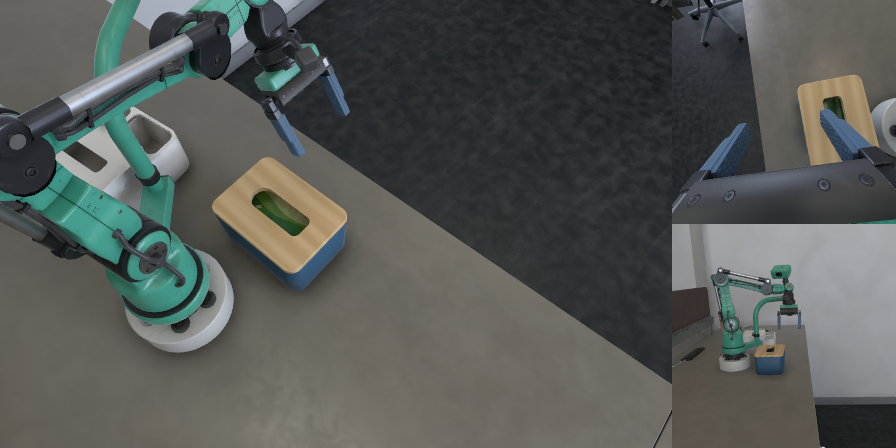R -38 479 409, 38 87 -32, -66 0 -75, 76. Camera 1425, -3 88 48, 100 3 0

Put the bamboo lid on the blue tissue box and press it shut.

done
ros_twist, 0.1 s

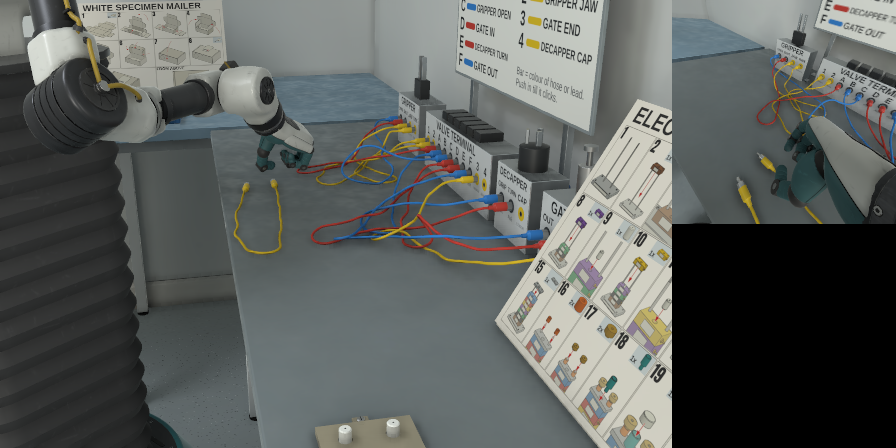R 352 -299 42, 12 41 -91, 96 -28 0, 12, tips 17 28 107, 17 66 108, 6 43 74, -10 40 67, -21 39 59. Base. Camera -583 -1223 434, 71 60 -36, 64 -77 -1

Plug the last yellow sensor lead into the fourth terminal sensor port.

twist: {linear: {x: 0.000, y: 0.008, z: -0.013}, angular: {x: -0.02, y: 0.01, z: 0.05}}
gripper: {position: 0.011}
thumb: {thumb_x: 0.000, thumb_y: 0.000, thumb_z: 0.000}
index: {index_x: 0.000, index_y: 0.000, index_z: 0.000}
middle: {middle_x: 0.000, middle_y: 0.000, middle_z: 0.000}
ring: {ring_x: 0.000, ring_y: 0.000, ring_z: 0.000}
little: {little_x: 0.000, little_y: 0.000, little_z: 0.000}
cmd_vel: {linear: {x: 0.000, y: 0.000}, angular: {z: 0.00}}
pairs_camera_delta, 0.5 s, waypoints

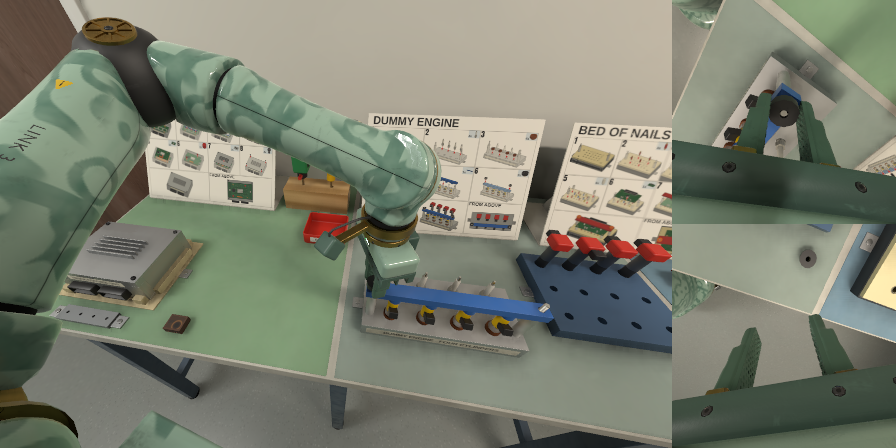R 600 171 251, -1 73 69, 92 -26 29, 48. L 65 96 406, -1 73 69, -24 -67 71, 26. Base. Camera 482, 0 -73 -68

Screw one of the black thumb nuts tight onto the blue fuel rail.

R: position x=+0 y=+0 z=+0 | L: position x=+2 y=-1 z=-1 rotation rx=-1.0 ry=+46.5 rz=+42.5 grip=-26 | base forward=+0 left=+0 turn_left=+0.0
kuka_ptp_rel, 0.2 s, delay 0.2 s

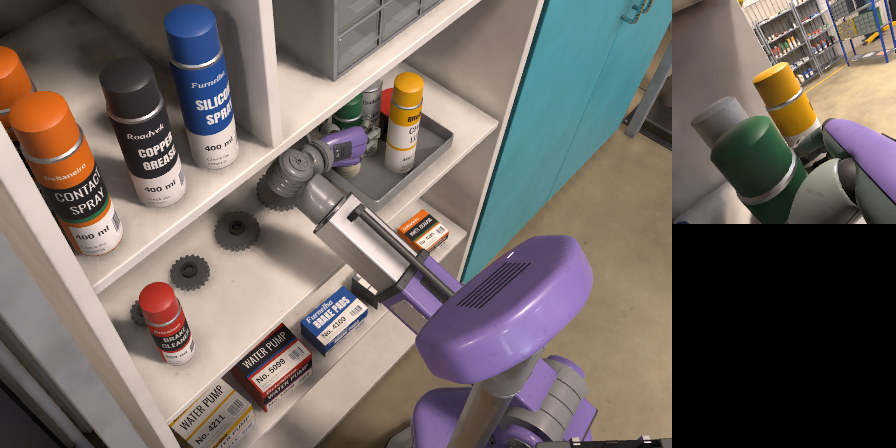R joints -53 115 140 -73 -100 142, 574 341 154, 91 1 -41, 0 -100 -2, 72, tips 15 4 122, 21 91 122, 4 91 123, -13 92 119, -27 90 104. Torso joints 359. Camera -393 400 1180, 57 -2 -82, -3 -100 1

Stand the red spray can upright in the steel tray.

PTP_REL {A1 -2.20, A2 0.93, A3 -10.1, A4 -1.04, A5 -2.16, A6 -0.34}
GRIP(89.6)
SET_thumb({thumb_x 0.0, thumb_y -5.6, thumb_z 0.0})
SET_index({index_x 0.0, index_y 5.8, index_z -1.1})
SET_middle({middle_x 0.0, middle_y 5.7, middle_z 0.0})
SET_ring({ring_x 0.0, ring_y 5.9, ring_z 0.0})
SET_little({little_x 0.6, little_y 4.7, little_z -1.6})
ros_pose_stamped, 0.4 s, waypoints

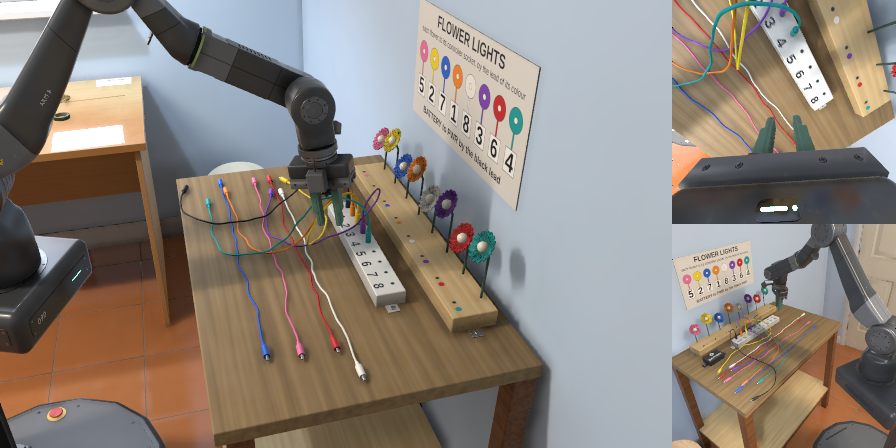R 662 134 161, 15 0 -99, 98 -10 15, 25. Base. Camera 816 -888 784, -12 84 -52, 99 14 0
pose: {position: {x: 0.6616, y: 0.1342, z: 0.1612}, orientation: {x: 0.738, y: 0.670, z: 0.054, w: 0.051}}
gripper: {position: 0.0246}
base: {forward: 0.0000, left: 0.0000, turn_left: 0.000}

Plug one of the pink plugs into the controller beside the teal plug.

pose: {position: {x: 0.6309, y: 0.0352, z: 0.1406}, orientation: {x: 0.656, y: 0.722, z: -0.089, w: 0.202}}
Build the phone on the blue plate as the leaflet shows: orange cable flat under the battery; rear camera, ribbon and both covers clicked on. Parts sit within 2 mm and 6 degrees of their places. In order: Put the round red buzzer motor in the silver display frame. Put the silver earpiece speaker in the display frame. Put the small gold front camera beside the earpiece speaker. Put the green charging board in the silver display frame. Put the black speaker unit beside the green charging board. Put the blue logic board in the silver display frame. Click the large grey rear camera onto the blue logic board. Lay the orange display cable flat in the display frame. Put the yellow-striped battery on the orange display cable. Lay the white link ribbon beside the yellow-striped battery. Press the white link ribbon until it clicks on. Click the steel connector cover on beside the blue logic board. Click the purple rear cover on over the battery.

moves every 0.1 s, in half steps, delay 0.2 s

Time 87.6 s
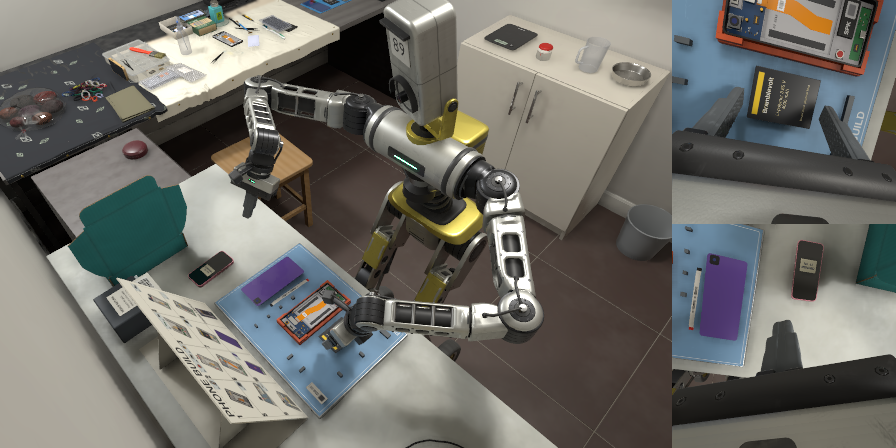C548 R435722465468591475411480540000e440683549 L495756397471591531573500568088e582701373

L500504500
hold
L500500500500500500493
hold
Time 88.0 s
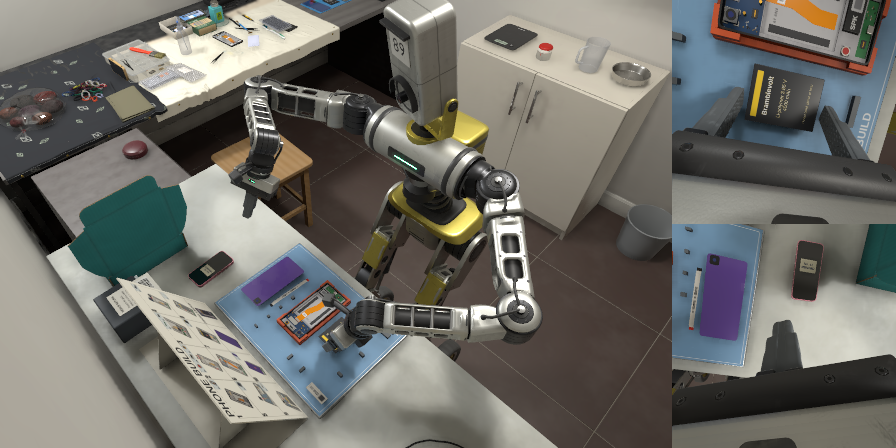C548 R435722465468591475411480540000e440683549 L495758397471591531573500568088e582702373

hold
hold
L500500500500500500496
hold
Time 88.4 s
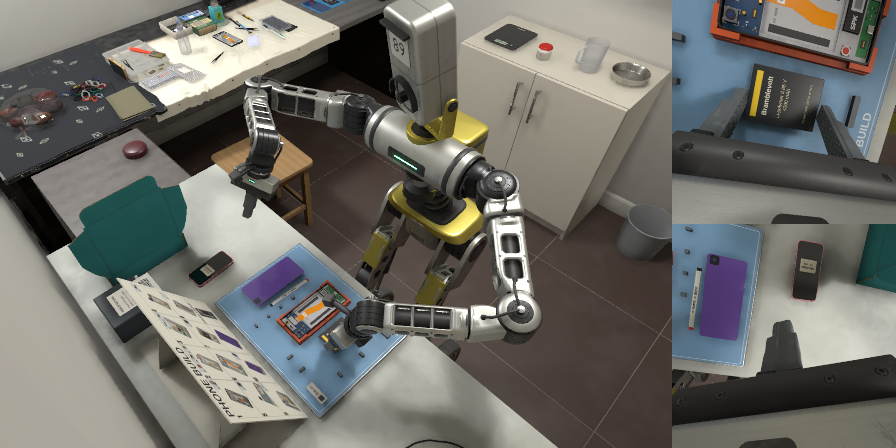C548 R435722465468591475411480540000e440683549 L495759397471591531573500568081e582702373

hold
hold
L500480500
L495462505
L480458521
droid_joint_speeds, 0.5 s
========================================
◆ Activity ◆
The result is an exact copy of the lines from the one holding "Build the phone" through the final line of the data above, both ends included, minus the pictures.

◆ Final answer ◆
Build the phone on the blue plate as the leaflet shows: orange cable flat under the battery; rear camera, ribbon and both covers clicked on. Parts sit within 2 mm and 6 degrees of their places. In order: Put the round red buzzer motor in the silver display frame. Put the silver earpiece speaker in the display frame. Put the small gold front camera beside the earpiece speaker. Put the green charging board in the silver display frame. Put the black speaker unit beside the green charging board. Put the blue logic board in the silver display frame. Click the large grey rear camera onto the blue logic board. Lay the orange display cable flat in the display frame. Put the yellow-striped battery on the orange display cable. Lay the white link ribbon beside the yellow-striped battery. Press the white link ribbon until it clicks on. Click the steel connector cover on beside the blue logic board. Click the purple rear cover on over the battery.

moves every 0.1 s, in half steps, delay 0.2 s

Time 87.6 s
C548 R435722465468591475411480540000e440683549 L495756397471591531573500568088e582701373

L500504500
hold
L500500500500500500493
hold
Time 88.0 s
C548 R435722465468591475411480540000e440683549 L495758397471591531573500568088e582702373

hold
hold
L500500500500500500496
hold
Time 88.4 s
C548 R435722465468591475411480540000e440683549 L495759397471591531573500568081e582702373

hold
hold
L500480500
L495462505
L480458521
droid_joint_speeds, 0.5 s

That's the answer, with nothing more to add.